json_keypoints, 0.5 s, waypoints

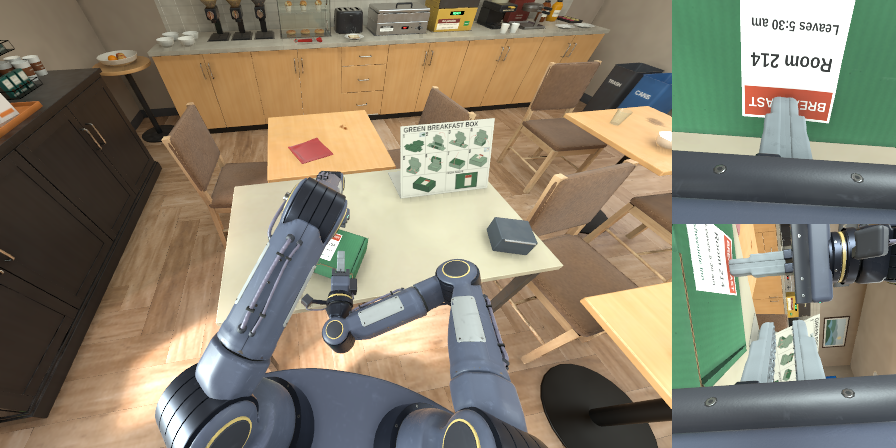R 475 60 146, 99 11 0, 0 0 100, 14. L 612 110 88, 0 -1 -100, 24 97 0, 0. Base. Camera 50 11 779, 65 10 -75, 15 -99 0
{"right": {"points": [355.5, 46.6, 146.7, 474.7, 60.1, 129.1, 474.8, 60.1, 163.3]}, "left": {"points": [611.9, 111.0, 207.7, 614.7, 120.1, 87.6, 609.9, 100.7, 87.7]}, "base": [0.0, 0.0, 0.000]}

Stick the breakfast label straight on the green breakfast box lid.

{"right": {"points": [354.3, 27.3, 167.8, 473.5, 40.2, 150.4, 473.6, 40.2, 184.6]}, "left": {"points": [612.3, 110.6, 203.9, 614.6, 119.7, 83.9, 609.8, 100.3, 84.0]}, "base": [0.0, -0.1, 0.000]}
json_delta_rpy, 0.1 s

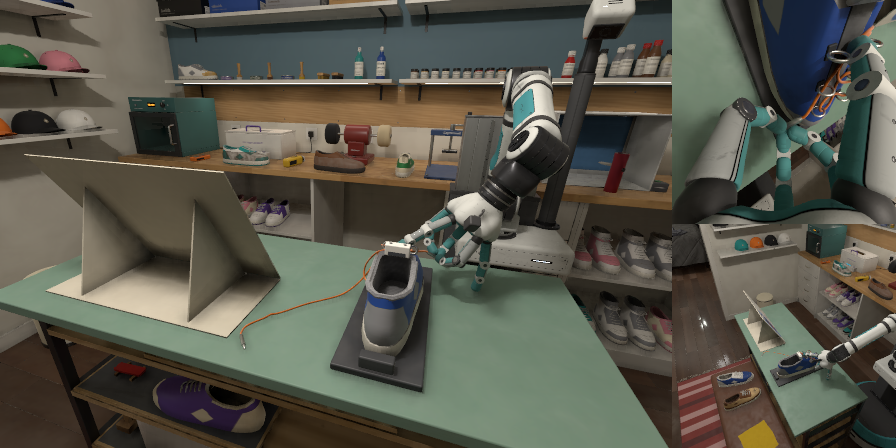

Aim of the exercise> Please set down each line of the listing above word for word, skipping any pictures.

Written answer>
json_keypoints, 0.5 s, waypoints

R 475 60 146, 99 11 0, 0 0 100, 14. L 612 110 88, 0 -1 -100, 24 97 0, 0. Base. Camera 50 11 779, 65 10 -75, 15 -99 0
{"right": {"points": [355.5, 46.6, 146.7, 474.7, 60.1, 129.1, 474.8, 60.1, 163.3]}, "left": {"points": [611.9, 111.0, 207.7, 614.7, 120.1, 87.6, 609.9, 100.7, 87.7]}, "base": [0.0, 0.0, 0.000]}

Stick the breakfast label straight on the green breakfast box lid.

{"right": {"points": [354.3, 27.3, 167.8, 473.5, 40.2, 150.4, 473.6, 40.2, 184.6]}, "left": {"points": [612.3, 110.6, 203.9, 614.6, 119.7, 83.9, 609.8, 100.3, 84.0]}, "base": [0.0, -0.1, 0.000]}
json_delta_rpy, 0.1 s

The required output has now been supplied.